Client with marijuana business wants his divorce final before the business is valued by new investors.  Clients don’t live together and determined the parenting plan months before. Court can’t offer a court date for the permanent orders hearing until six months from now.  What date should the court use? What’s legal? What fair and equitable? How are such concepts so different?!

How Should Your Business Be Valued?

Experts usually rely upon three common methods to determine a business value.

  1. Cost: The market value of underlying assets, the adjusted book value;
  2. Market: Compare the business with exchanges of comparable business; or
  3. Income: Estimate the value by considering the income on cash flow to the prospective buyer.

Here are links from 2 business appraisers to better understand how they do it.

  1. https://www.mbappraisers.com/valuation-for-divorce
  2. https://www.watsoncpagroup.com/divorce-business-valuations/

Family Law professionals must find a better way.  There are ways to help make the process of business valuations more time-efficient and cost-effective.


Before clients pay thousands for a business valuation, the parties should agree or the court should determine the following:

What is the date certain for determination of value?

Colorado law requires that we value assets as the date of the decree, or when the divorce is final.
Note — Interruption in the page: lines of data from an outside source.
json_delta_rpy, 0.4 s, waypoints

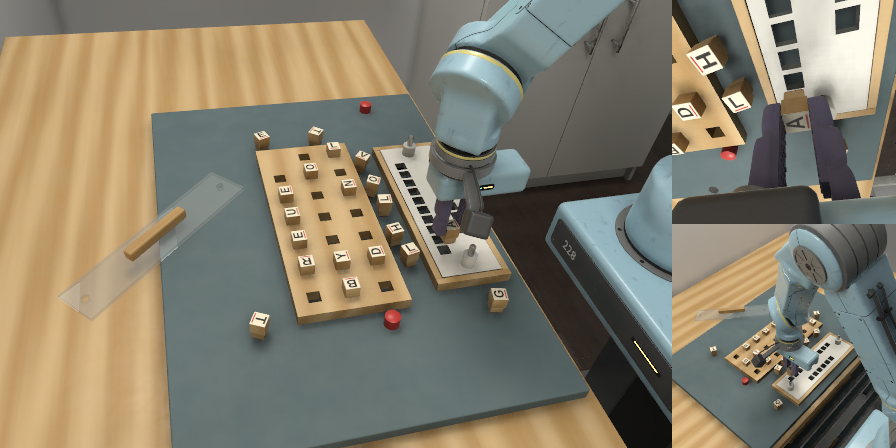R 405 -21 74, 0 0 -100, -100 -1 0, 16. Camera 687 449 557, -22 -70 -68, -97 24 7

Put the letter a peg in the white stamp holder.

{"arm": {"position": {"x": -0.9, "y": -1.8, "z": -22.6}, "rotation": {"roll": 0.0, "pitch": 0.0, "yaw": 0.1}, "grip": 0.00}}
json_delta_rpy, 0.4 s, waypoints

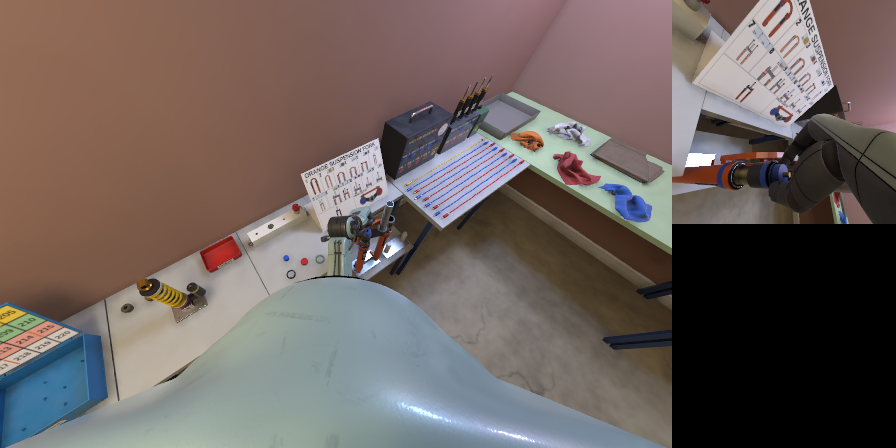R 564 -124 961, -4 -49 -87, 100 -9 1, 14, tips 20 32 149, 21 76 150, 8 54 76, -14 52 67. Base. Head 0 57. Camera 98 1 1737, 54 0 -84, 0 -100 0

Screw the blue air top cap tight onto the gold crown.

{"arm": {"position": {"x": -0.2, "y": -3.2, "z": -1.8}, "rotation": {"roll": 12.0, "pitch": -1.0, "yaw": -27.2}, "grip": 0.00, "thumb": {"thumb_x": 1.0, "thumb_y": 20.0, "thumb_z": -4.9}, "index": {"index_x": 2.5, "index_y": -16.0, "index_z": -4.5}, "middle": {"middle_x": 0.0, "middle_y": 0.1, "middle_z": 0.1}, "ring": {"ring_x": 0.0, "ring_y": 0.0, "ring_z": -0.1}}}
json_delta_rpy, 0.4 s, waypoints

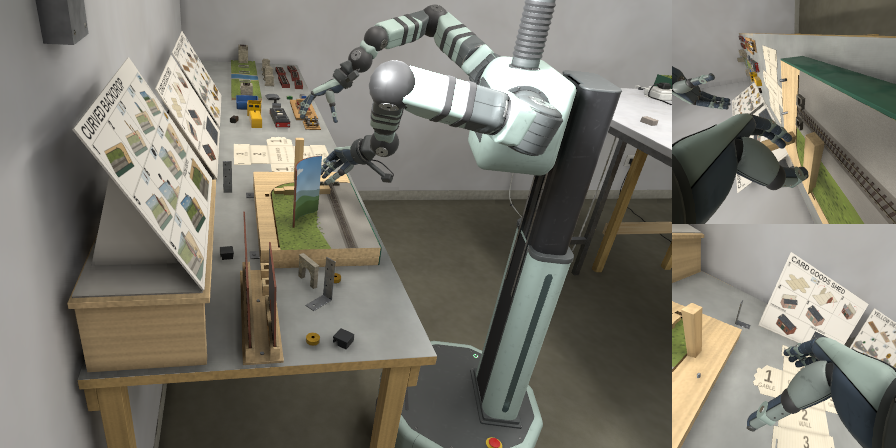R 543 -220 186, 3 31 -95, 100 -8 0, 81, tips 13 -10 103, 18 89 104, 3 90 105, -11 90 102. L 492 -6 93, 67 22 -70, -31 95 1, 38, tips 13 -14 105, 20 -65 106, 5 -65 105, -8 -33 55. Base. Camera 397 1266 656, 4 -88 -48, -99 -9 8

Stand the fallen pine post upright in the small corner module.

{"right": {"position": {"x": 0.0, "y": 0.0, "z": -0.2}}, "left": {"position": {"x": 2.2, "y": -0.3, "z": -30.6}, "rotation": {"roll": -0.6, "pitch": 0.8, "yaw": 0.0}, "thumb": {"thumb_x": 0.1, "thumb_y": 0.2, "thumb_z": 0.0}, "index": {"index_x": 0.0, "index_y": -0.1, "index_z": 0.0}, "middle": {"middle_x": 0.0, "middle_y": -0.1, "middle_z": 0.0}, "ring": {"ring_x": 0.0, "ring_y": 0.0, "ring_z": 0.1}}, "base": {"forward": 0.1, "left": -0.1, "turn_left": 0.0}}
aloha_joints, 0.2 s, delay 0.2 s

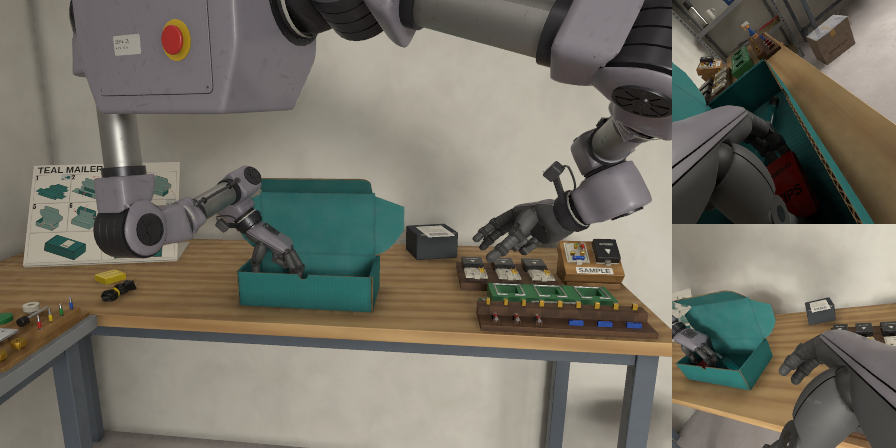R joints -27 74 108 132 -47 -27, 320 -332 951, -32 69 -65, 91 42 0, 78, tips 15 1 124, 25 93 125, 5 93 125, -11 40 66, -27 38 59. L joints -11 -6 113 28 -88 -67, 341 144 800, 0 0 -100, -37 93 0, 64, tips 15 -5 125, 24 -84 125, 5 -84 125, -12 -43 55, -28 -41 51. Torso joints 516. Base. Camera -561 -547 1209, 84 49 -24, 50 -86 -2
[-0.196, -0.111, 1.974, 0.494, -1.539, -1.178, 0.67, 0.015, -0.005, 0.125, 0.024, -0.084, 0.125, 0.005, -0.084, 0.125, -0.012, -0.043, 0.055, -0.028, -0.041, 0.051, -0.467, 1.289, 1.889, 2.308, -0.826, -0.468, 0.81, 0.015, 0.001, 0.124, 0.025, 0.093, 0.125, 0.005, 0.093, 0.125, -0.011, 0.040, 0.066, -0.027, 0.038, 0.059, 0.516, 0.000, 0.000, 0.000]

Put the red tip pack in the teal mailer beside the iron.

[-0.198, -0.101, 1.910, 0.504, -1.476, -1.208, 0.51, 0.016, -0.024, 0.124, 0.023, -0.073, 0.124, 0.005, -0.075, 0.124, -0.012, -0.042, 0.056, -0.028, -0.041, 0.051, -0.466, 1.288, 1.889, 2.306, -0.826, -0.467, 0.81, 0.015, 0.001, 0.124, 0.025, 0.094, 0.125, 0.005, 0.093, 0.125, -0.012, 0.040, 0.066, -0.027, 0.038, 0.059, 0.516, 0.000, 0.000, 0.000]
However, between the time needed for the expert report to be issued, a rebuttal report to be tendered, the time to then attempt to negotiate settlement and then be heard by the court if the parties still don’t agree, means by the time the parties actually get to court, the determined values may be outdated.

What method should the experts use to determine the business value?

Money and time will be saved if the parties would first talk to the experts about the specific business and what method is likely to be used.  If the experts don’t initially agree on the method, then the Court should permit a brief hearing on this specific issue and make the determination before the parties spend thousands and waste months of their life waiting to possibly have more to fight about instead of resolve.

While no one is disputing the necessity of business valuations during divorce, we need to reign it in.  By pre-determining a method to be used, a date certain for the valuation so experts are reviewing the same information, and hard deadlines for reports to be completed and the Court to hear the matter, clients will save time and money.